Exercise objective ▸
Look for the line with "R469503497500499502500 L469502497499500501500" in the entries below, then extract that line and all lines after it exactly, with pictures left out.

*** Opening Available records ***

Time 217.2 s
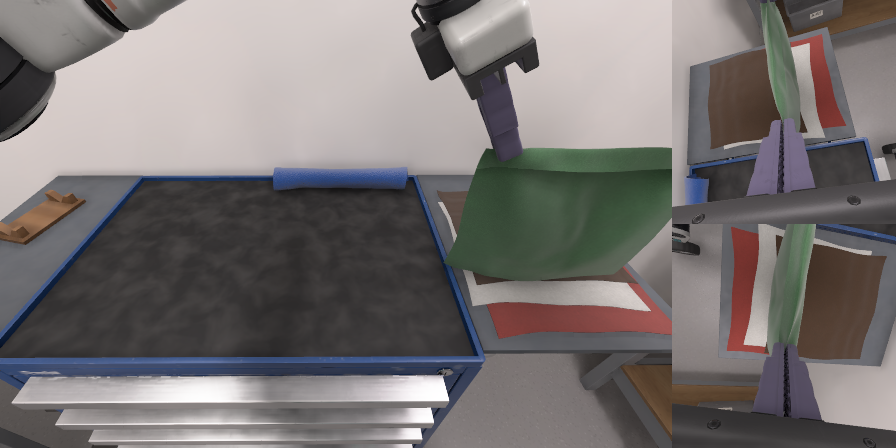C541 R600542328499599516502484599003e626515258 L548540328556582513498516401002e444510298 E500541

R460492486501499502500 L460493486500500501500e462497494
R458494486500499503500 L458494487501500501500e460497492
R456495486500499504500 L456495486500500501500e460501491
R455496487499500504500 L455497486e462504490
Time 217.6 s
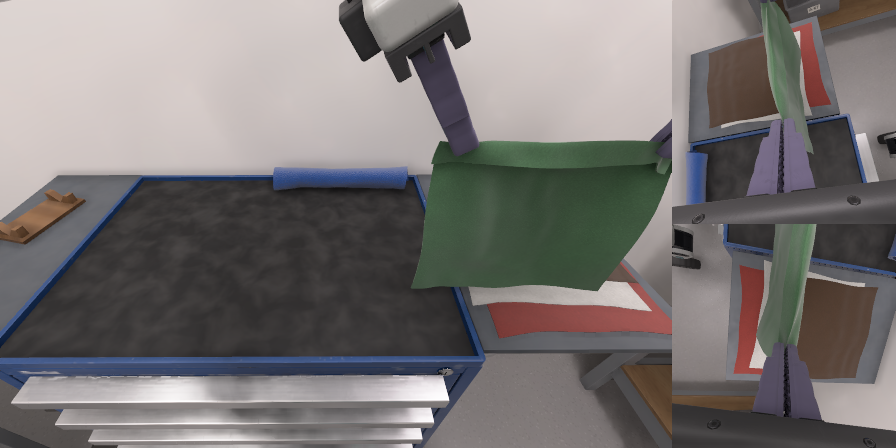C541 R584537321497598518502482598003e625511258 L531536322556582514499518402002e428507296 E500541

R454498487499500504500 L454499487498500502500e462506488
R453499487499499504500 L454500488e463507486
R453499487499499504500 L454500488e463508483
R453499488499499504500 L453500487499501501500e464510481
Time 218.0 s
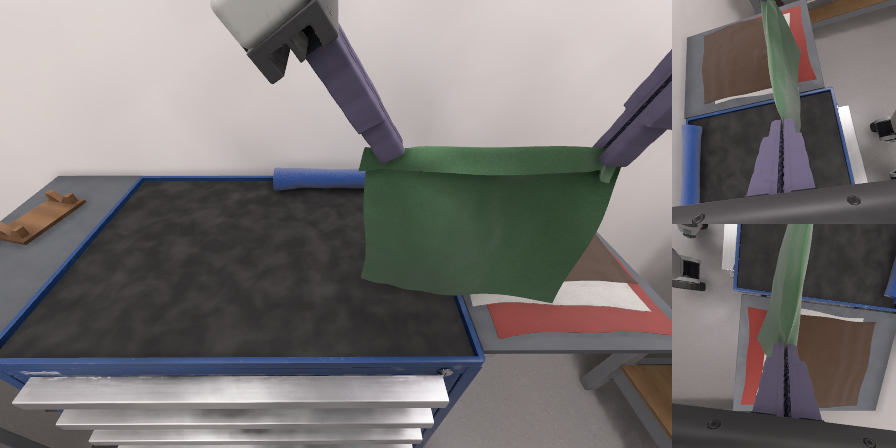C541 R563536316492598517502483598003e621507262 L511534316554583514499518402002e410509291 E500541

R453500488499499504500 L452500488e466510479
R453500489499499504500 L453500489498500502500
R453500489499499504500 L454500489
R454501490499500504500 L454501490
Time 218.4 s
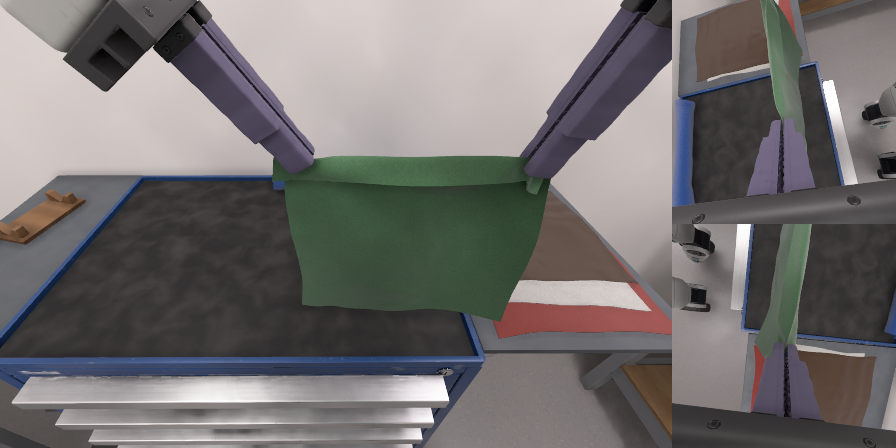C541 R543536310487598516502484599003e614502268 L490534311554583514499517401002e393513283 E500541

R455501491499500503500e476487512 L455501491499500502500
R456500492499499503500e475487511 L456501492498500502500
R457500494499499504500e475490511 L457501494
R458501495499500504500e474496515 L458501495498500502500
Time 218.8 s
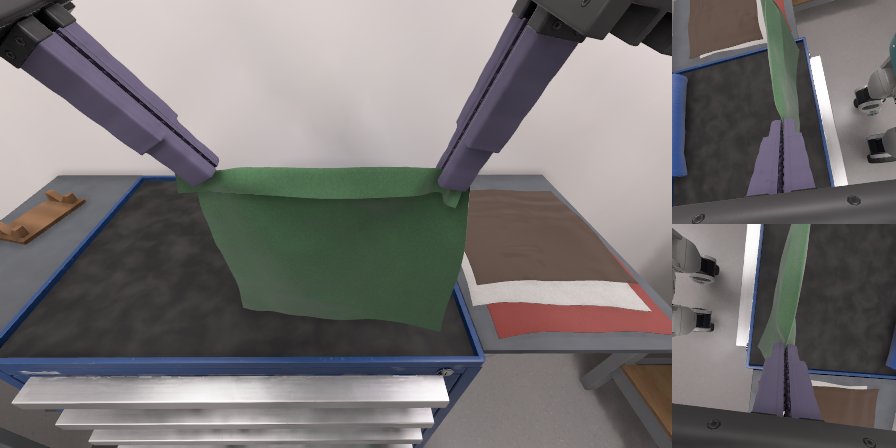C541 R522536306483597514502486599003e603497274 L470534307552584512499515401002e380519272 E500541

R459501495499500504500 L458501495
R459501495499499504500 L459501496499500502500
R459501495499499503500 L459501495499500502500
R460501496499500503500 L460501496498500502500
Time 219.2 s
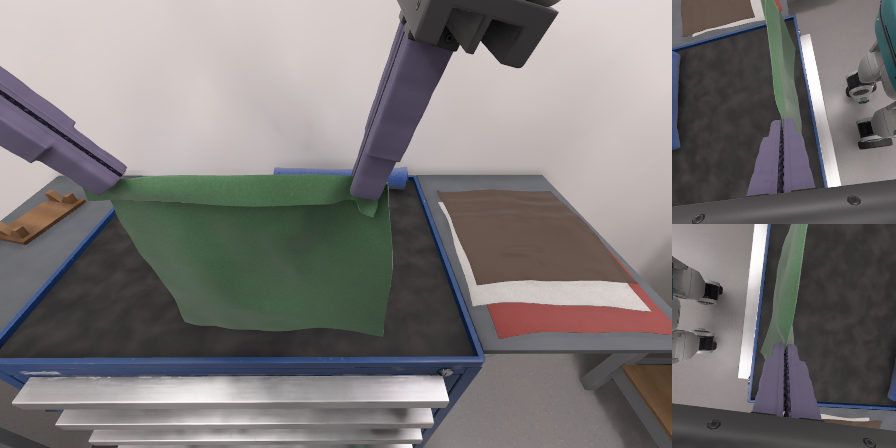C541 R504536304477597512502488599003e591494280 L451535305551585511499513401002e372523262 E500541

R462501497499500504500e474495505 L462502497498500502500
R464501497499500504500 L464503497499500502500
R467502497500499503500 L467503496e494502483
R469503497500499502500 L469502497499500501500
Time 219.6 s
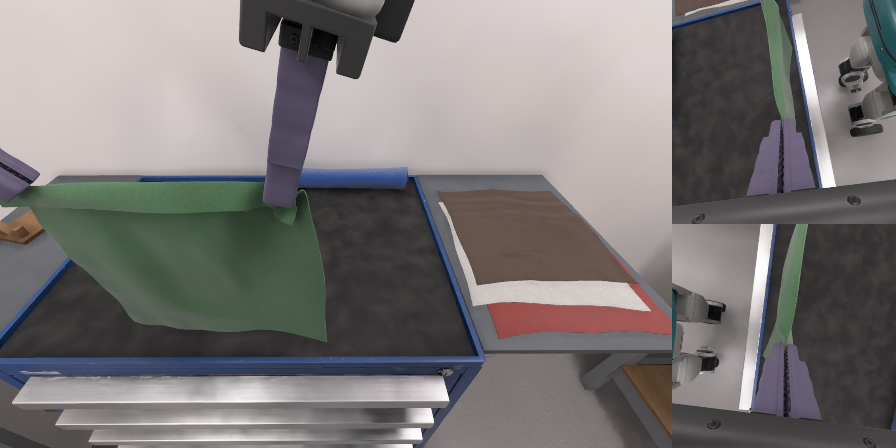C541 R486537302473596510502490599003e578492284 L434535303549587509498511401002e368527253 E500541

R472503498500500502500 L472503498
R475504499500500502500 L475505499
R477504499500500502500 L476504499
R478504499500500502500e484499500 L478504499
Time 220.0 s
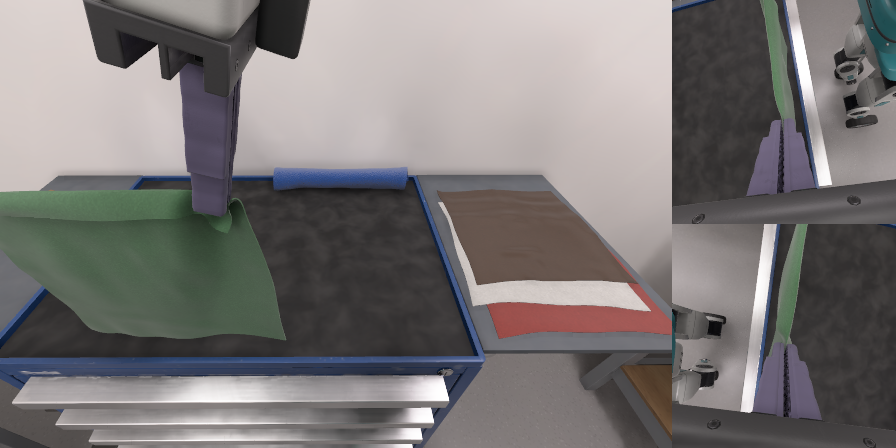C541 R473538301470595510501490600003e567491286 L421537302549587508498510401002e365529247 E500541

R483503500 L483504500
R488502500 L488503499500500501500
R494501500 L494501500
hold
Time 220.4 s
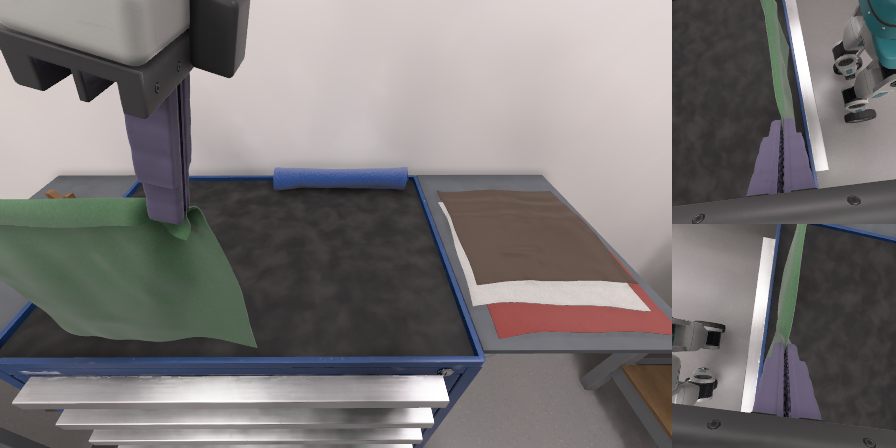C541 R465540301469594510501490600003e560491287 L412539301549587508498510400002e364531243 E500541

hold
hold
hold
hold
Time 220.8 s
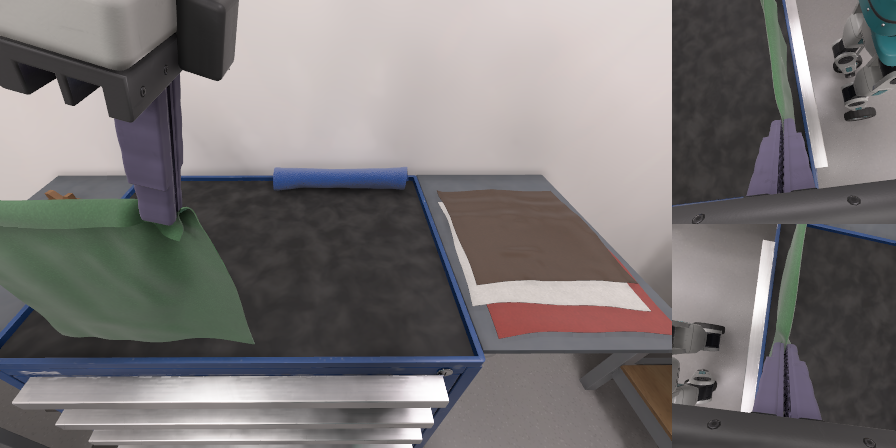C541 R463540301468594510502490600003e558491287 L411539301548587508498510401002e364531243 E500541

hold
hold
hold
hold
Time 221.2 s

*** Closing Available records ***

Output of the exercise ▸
R469503497500499502500 L469502497499500501500
Time 219.6 s
C541 R486537302473596510502490599003e578492284 L434535303549587509498511401002e368527253 E500541

R472503498500500502500 L472503498
R475504499500500502500 L475505499
R477504499500500502500 L476504499
R478504499500500502500e484499500 L478504499
Time 220.0 s
C541 R473538301470595510501490600003e567491286 L421537302549587508498510401002e365529247 E500541

R483503500 L483504500
R488502500 L488503499500500501500
R494501500 L494501500
hold
Time 220.4 s
C541 R465540301469594510501490600003e560491287 L412539301549587508498510400002e364531243 E500541

hold
hold
hold
hold
Time 220.8 s
C541 R463540301468594510502490600003e558491287 L411539301548587508498510401002e364531243 E500541

hold
hold
hold
hold
Time 221.2 s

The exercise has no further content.